Moreover, these ‘encoded changes’ where exported to JSON, as they were the basis for a synchronization system that I implemented,

This was working fine, until I had to port the database to another RDBMS, which gave me the opportunity to rethink the structure that I had in place.
Instead of porting directly the code from T-SQL to PSQL, I did a little research and (gladly!) found out that Postgres had an ‘inbuilt’ support for audit. It took me about 10 minutes, to ‘get grips with it”, which is what I describe next.
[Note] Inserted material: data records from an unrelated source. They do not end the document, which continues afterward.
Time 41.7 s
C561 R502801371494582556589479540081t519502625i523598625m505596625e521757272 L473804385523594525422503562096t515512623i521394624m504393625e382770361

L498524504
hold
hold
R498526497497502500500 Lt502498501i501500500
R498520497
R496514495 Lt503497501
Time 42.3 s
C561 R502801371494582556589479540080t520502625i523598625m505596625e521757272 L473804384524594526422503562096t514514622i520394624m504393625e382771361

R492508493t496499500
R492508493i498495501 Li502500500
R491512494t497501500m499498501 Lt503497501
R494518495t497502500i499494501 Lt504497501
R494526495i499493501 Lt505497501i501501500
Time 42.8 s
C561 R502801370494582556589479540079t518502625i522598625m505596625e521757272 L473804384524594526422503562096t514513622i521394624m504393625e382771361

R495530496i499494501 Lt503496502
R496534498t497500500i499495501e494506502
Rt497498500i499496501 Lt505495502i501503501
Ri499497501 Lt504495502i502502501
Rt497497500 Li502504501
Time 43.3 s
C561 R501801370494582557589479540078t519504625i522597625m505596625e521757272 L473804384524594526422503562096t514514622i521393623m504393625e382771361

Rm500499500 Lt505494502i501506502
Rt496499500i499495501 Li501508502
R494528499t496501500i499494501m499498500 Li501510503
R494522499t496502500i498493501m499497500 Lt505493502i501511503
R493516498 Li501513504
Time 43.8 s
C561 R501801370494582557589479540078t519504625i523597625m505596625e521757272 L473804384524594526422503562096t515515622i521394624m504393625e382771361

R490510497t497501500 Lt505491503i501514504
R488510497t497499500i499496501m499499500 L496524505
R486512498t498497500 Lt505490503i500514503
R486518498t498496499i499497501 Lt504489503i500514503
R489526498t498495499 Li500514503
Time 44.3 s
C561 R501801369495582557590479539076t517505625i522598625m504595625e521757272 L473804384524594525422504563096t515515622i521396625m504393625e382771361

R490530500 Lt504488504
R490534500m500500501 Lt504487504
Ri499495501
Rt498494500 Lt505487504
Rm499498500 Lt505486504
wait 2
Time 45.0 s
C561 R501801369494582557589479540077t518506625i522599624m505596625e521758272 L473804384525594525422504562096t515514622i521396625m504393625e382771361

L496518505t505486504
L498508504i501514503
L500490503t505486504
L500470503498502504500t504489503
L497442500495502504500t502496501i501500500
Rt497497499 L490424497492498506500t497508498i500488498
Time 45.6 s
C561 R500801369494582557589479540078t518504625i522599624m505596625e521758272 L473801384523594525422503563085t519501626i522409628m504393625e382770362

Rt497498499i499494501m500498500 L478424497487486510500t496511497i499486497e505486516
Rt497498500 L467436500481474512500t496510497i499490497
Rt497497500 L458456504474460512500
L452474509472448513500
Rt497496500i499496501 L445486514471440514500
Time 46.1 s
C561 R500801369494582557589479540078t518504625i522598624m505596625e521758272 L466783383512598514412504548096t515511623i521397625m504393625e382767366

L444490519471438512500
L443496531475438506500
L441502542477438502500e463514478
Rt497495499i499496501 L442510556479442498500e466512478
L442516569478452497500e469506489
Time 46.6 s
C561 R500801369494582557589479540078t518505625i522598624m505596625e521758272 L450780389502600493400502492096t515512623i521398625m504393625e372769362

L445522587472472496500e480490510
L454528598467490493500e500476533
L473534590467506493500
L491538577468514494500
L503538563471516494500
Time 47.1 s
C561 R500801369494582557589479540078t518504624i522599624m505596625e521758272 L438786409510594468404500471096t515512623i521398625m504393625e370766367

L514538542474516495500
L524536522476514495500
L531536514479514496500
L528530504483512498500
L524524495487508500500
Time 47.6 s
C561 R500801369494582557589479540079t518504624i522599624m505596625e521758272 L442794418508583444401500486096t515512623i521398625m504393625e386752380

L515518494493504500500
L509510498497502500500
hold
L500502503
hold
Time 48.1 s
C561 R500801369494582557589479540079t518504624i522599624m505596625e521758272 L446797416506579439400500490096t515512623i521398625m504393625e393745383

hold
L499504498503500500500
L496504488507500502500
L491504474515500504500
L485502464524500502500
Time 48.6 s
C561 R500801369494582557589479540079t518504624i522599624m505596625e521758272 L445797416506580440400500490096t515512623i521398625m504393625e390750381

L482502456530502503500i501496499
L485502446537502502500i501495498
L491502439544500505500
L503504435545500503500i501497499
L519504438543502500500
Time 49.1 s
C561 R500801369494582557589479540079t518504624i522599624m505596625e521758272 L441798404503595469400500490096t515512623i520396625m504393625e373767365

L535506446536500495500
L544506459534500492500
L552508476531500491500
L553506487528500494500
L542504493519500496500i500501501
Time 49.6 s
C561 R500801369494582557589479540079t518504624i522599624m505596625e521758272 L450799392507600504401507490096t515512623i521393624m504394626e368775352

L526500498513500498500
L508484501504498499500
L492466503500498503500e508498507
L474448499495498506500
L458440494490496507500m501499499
First thing would be to create a table to store the ‘changes’. The PostgreSQL wiki, actually advises to use a different schema, which I I agree is a good idea.

-- create a schema named "audit"
CREATE schema audit;
REVOKE CREATE ON schema audit FROM public;

CREATE TABLE audit.logged_actions (
schema_name text NOT NULL,
table_name text NOT NULL,
user_name text,
action_tstamp timestamp WITH time zone NOT NULL DEFAULT current_timestamp,
action TEXT NOT NULL CHECK (action IN ('I','D','U')),
original_data text,
new_data text,
query text
) WITH (fillfactor=100);

REVOKE ALL ON audit.logged_actions FROM public;

The stored information is: the relevant schema and table names, the username (so it is important to enforce a user policy here) and a timestamp. Then we also have the ‘type’ of action, that is one of the following: insert, delete or update. This is not supporting triggers or selects, which I guess it’s ok. Then we have the previous value and current value. For inserts, we have a change from nothing to something; for deletes we have a change from something to nothing and from updates we have a change of something to something. In a way, you could figure out the change type from looking at these values, so the ‘action’ field is perhaps a bit redundant; but then, you would have to represent ‘nothing’ as a sort of special value (or keyword) and not an empty space (that could be misunderstood by an empty string).
Finally we have the ‘query’, which is the exact query that triggered this audit. Although this is also a bit redundant, since it could be reconstructed from the other values, it is not a bad idea since it allows to quickly see/reproduce exactly what happened.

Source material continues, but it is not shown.